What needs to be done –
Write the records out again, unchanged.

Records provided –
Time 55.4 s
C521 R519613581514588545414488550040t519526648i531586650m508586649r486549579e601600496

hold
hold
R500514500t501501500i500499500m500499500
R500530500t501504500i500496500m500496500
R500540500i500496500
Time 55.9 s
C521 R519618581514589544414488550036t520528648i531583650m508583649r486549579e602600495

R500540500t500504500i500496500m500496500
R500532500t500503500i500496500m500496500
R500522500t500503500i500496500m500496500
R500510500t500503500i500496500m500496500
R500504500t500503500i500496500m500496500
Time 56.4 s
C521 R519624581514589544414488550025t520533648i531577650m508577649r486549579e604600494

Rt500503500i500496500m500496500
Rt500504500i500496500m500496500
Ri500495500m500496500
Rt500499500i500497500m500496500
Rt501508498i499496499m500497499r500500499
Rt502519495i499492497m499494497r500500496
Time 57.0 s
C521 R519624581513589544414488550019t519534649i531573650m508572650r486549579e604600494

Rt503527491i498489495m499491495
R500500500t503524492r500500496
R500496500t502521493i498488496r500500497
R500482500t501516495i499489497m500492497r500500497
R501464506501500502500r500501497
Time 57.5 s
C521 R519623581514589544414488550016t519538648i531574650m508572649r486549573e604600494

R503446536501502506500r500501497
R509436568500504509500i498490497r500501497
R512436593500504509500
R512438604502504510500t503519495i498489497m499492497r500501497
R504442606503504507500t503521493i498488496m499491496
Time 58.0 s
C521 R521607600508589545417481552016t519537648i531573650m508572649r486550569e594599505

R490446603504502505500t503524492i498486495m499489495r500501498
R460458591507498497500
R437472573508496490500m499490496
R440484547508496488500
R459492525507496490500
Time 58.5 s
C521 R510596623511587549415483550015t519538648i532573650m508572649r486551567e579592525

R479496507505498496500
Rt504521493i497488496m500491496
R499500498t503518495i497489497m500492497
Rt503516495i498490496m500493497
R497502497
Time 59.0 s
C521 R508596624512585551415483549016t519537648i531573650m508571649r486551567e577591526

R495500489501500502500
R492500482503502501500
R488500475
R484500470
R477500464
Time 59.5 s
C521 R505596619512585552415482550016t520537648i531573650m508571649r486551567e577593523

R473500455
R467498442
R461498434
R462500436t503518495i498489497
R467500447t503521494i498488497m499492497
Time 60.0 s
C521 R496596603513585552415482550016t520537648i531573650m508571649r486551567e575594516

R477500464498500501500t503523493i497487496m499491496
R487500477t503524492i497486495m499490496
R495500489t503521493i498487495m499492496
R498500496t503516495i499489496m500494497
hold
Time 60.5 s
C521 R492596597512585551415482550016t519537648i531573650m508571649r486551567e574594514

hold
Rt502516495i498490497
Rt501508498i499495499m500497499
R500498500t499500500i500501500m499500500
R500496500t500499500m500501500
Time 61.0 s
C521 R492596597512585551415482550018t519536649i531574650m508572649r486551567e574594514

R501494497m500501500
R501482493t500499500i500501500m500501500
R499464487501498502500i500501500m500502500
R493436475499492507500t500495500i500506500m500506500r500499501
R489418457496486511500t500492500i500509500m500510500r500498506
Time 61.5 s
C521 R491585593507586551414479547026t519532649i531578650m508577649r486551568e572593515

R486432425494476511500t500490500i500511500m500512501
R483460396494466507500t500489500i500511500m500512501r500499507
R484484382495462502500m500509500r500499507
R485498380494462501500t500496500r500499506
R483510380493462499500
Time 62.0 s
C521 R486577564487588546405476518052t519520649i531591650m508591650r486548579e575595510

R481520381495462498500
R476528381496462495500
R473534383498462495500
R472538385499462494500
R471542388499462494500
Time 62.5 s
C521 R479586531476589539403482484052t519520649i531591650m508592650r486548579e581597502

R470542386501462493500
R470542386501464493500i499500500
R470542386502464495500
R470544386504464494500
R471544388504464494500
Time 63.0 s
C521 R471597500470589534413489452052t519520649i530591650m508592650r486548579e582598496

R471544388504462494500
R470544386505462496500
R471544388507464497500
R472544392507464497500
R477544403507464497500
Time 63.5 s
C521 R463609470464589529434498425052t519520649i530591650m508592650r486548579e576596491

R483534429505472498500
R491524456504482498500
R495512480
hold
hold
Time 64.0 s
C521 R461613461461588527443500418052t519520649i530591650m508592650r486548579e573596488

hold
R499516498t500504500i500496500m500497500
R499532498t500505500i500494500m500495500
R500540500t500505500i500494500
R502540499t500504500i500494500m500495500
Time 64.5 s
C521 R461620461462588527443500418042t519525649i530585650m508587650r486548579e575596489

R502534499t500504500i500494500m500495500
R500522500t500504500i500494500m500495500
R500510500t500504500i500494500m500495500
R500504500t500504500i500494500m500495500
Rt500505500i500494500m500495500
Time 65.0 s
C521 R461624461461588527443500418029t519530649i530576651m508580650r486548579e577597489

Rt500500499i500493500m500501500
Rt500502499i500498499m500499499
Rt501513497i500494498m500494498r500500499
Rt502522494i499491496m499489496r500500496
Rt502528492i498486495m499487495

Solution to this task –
Time 55.4 s
C521 R519613581514588545414488550040t519526648i531586650m508586649r486549579e601600496

hold
hold
R500514500t501501500i500499500m500499500
R500530500t501504500i500496500m500496500
R500540500i500496500
Time 55.9 s
C521 R519618581514589544414488550036t520528648i531583650m508583649r486549579e602600495

R500540500t500504500i500496500m500496500
R500532500t500503500i500496500m500496500
R500522500t500503500i500496500m500496500
R500510500t500503500i500496500m500496500
R500504500t500503500i500496500m500496500
Time 56.4 s
C521 R519624581514589544414488550025t520533648i531577650m508577649r486549579e604600494

Rt500503500i500496500m500496500
Rt500504500i500496500m500496500
Ri500495500m500496500
Rt500499500i500497500m500496500
Rt501508498i499496499m500497499r500500499
Rt502519495i499492497m499494497r500500496
Time 57.0 s
C521 R519624581513589544414488550019t519534649i531573650m508572650r486549579e604600494

Rt503527491i498489495m499491495
R500500500t503524492r500500496
R500496500t502521493i498488496r500500497
R500482500t501516495i499489497m500492497r500500497
R501464506501500502500r500501497
Time 57.5 s
C521 R519623581514589544414488550016t519538648i531574650m508572649r486549573e604600494

R503446536501502506500r500501497
R509436568500504509500i498490497r500501497
R512436593500504509500
R512438604502504510500t503519495i498489497m499492497r500501497
R504442606503504507500t503521493i498488496m499491496
Time 58.0 s
C521 R521607600508589545417481552016t519537648i531573650m508572649r486550569e594599505

R490446603504502505500t503524492i498486495m499489495r500501498
R460458591507498497500
R437472573508496490500m499490496
R440484547508496488500
R459492525507496490500
Time 58.5 s
C521 R510596623511587549415483550015t519538648i532573650m508572649r486551567e579592525

R479496507505498496500
Rt504521493i497488496m500491496
R499500498t503518495i497489497m500492497
Rt503516495i498490496m500493497
R497502497
Time 59.0 s
C521 R508596624512585551415483549016t519537648i531573650m508571649r486551567e577591526

R495500489501500502500
R492500482503502501500
R488500475
R484500470
R477500464
Time 59.5 s
C521 R505596619512585552415482550016t520537648i531573650m508571649r486551567e577593523

R473500455
R467498442
R461498434
R462500436t503518495i498489497
R467500447t503521494i498488497m499492497
Time 60.0 s
C521 R496596603513585552415482550016t520537648i531573650m508571649r486551567e575594516

R477500464498500501500t503523493i497487496m499491496
R487500477t503524492i497486495m499490496
R495500489t503521493i498487495m499492496
R498500496t503516495i499489496m500494497
hold
Time 60.5 s
C521 R492596597512585551415482550016t519537648i531573650m508571649r486551567e574594514

hold
Rt502516495i498490497
Rt501508498i499495499m500497499
R500498500t499500500i500501500m499500500
R500496500t500499500m500501500
Time 61.0 s
C521 R492596597512585551415482550018t519536649i531574650m508572649r486551567e574594514

R501494497m500501500
R501482493t500499500i500501500m500501500
R499464487501498502500i500501500m500502500
R493436475499492507500t500495500i500506500m500506500r500499501
R489418457496486511500t500492500i500509500m500510500r500498506
Time 61.5 s
C521 R491585593507586551414479547026t519532649i531578650m508577649r486551568e572593515

R486432425494476511500t500490500i500511500m500512501
R483460396494466507500t500489500i500511500m500512501r500499507
R484484382495462502500m500509500r500499507
R485498380494462501500t500496500r500499506
R483510380493462499500
Time 62.0 s
C521 R486577564487588546405476518052t519520649i531591650m508591650r486548579e575595510

R481520381495462498500
R476528381496462495500
R473534383498462495500
R472538385499462494500
R471542388499462494500
Time 62.5 s
C521 R479586531476589539403482484052t519520649i531591650m508592650r486548579e581597502

R470542386501462493500
R470542386501464493500i499500500
R470542386502464495500
R470544386504464494500
R471544388504464494500
Time 63.0 s
C521 R471597500470589534413489452052t519520649i530591650m508592650r486548579e582598496

R471544388504462494500
R470544386505462496500
R471544388507464497500
R472544392507464497500
R477544403507464497500
Time 63.5 s
C521 R463609470464589529434498425052t519520649i530591650m508592650r486548579e576596491

R483534429505472498500
R491524456504482498500
R495512480
hold
hold
Time 64.0 s
C521 R461613461461588527443500418052t519520649i530591650m508592650r486548579e573596488

hold
R499516498t500504500i500496500m500497500
R499532498t500505500i500494500m500495500
R500540500t500505500i500494500
R502540499t500504500i500494500m500495500
Time 64.5 s
C521 R461620461462588527443500418042t519525649i530585650m508587650r486548579e575596489

R502534499t500504500i500494500m500495500
R500522500t500504500i500494500m500495500
R500510500t500504500i500494500m500495500
R500504500t500504500i500494500m500495500
Rt500505500i500494500m500495500
Time 65.0 s
C521 R461624461461588527443500418029t519530649i530576651m508580650r486548579e577597489

Rt500500499i500493500m500501500
Rt500502499i500498499m500499499
Rt501513497i500494498m500494498r500500499
Rt502522494i499491496m499489496r500500496
Rt502528492i498486495m499487495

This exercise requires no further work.